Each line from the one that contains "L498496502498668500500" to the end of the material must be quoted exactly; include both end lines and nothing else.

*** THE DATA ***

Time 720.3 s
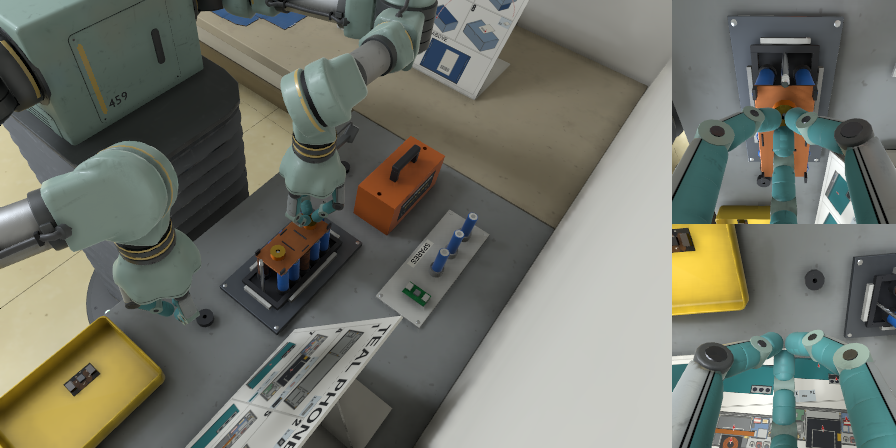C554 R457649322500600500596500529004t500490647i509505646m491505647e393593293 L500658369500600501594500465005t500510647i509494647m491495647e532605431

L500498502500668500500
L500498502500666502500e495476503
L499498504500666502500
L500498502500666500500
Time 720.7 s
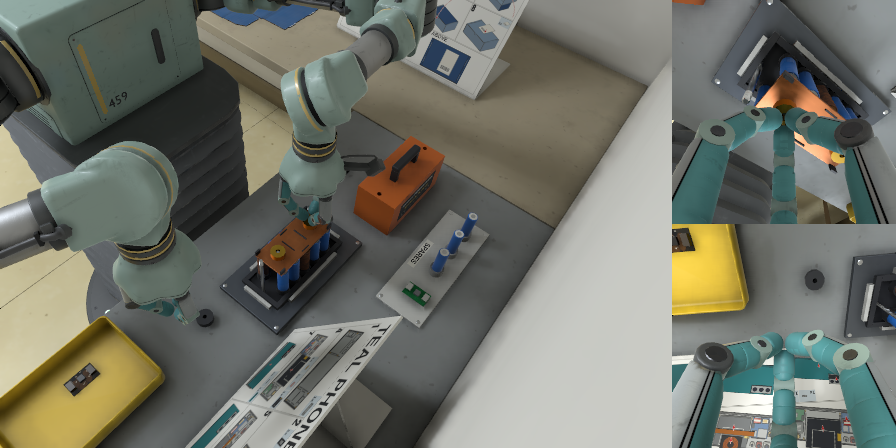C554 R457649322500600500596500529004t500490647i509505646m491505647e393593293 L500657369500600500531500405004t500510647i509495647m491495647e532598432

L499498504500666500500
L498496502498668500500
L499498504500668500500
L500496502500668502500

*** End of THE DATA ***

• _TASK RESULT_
L498496502498668500500
L499498504500668500500
L500496502500668502500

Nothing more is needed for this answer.